Выбрать главу

Воропаев. Ну, разберемся.

Роется в рюкзаке, достает буханку хлеба. Входит Софья Ивановна.

Софья Ивановна. Вечер добрый. Что-то незнакомая личность, не угадаю я… Сегодня заступили, небось?

Воропаев. Нет, я просто так. Приезжий.

Софья Ивановна. В райкоме-то? Ночью?

Воропаев. Я не один. Тут есть какая-то Лена, сейчас придет.

Софья Ивановна. Дочка это моя. А я было испугалась. Подожду ее. (Садится.) В нашем городе жить располагаете?

Воропаев. Если что-нибудь найду, — да.

Софья Ивановна. Все можно найти, на то и глаза даны, чтобы искать… Будете требовать дом или как?

Воропаев. Посмотрю. Лена мне что-то говорила о вашем домике.

Софья Ивановна. Лена? Слушайте ее. Разве это дом? Да и не наш он, коммунальный. Ни солнца, ни фрукты никакой, а вам надо дом фигурный, чтоб у него вид был да садик хороший. Пять яблонек — и те, смотри, тысчонки три дадут.

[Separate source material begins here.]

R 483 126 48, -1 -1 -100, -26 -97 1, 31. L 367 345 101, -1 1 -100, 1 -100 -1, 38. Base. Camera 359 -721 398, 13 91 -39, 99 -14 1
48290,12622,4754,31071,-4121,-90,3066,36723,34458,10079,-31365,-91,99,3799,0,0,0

Воропаев. Я фруктами торговать не собираюсь.

Софья Ивановна. Не вы, а супруга, конечно. Вы и продать-то толком не сумеете, как я понимаю вас.

Входит Лена.

Поди-ка сюда. (Тихо.) Что ты, милая, с ума сошла? В первый раз человека увидела — и в дом тащишь? Такого пусти — он и нас в два счета выживет.

Лена. Ничего я ему не говорила, обещала только вам передать насчет дома.

Софья Ивановна. И нечего, нечего. На всех не наплачешься. Да. Торговля моя, Лена, никуда не годится, просто беда.

Лена. Только срамишься ты со своей торговлей. Узнает кто — засмеют. Иди Мирошина буди, сколько его ждать.

Софья Ивановна. Иду, иду. (Воропаеву.) Прощайте, товарищ командир. (Уходит.)

Лена. Не пойму, зачем вы с жильем торопитесь?

Воропаев. А что?

Лена. Разве вам жилье нужно? Вам люди нужны… Человек к человеку жмется.

Воропаев. Да, может быть.

Лена. Да не может быть, а правда. Я по себе сужу. Мне эти дома — хоть бы и не было их. Стены и стены. А другой раз такая тоска возьмет, приду ночью сюда, стану к радио, слушаю: какая кругом интересная жизнь, и плачу, знаете, как маленькая. То стахановец новый объявится, то наши город отбили, то чего-то в театрах идет, народ в ладоши бьет, смех слышно, музыка… И так мне хочется побыть со всеми ими… Вот все равно, как вы про фронт рассказывали, будто я вся там, а здесь только так себе…

Воропаев (внимательно глядит на Лену, она интересует его). У вас другое, Лена, вы еще не жили, у вас все впереди, а я… чорт меня знает, я только и делаю, что завидую тому Алексею Воропаеву, у которого были здоровые легкие, здоровые ноги, сильные руки, неплохая, в общем, голова… И вот… Всю жизнь хотел жить у моря, это казалось счастьем, и вот я у моря, как эта ваша железная баржа, что валяется на берегу.

Лена. А вы зачем за нее думаете? Может, она иначе решит…

Воропаев. Кто?

Лена (кивает в сторону репродуктора). Та, что на фронте, Александра Ивановна.

Воропаев. Вы идите, Лена, а я вместо вашего Мирошина подежурю.

Лена. Спасибо вам, я уж и сама хотела просить. (Набрасывает ватник.) Ветер какой сумасшедший! Один не побоитесь? Смотрите. Ну, до завтра. Хороших снов вам на новом месте, товарищ полковник!

Воропаев. Благодарю вас.

Лена уходит.

(Садится в кресло, вытягивает ноги.) Трудно начинать… в сорок три года… все сначала, все…

Ветер потушил моргалик.

Ну что ж. Спокойной ночи, Воропаев! С новосельем тебя, дружище!

В темноте слышен его надрывный кашель.

Картина третья

Большой табачный сарай без передней стены. Облака бегут по небу, то и дело закрывая луну. Гудит и стонет ветер, слышен грохот разбушевавшегося моря. Голый тополь качается на ветру. Раскачивается и «летучая мышь», повешенная над столом, покрытым красной материей. Собрание. Колхозники поеживаются от холода, дремлют на скамьях, а у стола ораторствует председатель.

Председатель (хрипло). Я, честное слово, голос сорвал, второй час говорю, а толку нет.